As summarised in Naylor & Jeffries (2006), sophisticated approaches are available for analytical CMD fitting, especially the MS. However, given the poorly-populated MSs, the 2MASS photometric uncertainties for the fainter stars, the large population of PMS stars, and the differential reddening, we applied the direct comparison of isochrones with the decontaminated CMD morphology. The fits are made by eye, taking the combined MS and PMS stellar distributions as constraints, allowing as well for variations due to photometric uncertainties (which, given the restrictions imposed in Sect. 3, are small in both cases), and differential reddening. Specifically, we start with the MS+PMS isochrones set for zero distance modulus and reddening, and apply shifts in magnitude and colour to them. We take as best-fit the apparent distance modulus and reddening that simultaneously account for the blue border of the MS and PMS stellar distributions. Both clusters present a significant fraction of stars redder than the youngest PMS isochrone. Most of this $(J-K_{\rm s})$ excess towards the red probably stems from differential reddening. Below, we discuss the results, which are shown in Fig. 6.

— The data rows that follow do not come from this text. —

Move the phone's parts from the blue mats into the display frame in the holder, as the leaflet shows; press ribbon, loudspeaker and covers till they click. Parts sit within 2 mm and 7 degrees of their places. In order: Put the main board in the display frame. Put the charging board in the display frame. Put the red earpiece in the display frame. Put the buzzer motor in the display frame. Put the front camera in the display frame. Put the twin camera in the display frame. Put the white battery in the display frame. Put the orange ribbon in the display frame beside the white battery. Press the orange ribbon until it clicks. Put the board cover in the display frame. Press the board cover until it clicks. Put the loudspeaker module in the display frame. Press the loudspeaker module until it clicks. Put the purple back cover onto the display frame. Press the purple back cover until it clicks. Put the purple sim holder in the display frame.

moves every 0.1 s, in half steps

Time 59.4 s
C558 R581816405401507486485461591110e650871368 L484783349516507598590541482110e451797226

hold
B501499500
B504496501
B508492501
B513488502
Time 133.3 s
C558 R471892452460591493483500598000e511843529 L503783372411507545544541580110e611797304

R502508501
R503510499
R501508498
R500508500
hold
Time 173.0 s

Cr 197: Given the poorly-populated and nearly vertical MS, acceptable fits to the decontaminated MS are obtained with any isochrone with age in the range 1-10 Myr. If we consider the differential reddening, this age spread is consistent with the PMS stars, which are contained within the 0.2 Myr and 10 Myr isochrones as well. Thus, we take the 5 Myr isochrone as a representative solution, and allow for a $\pm4$ Myr age spread in the star formation.

\begin{figure}
\par\includegraphics[width=9cm,clip]{Fig7.eps}
\end{figure} Figure 7:

Colour-colour diagrams showing the decontaminated photometry and the 5 Myr PMS track (Siess et al. 2000), set with the derived reddening values (Sect. 4). MS stars lie on the blue side of the diagram. Error bars have been omitted for clarity. Reddening vectors as in Figs. 5 and 6.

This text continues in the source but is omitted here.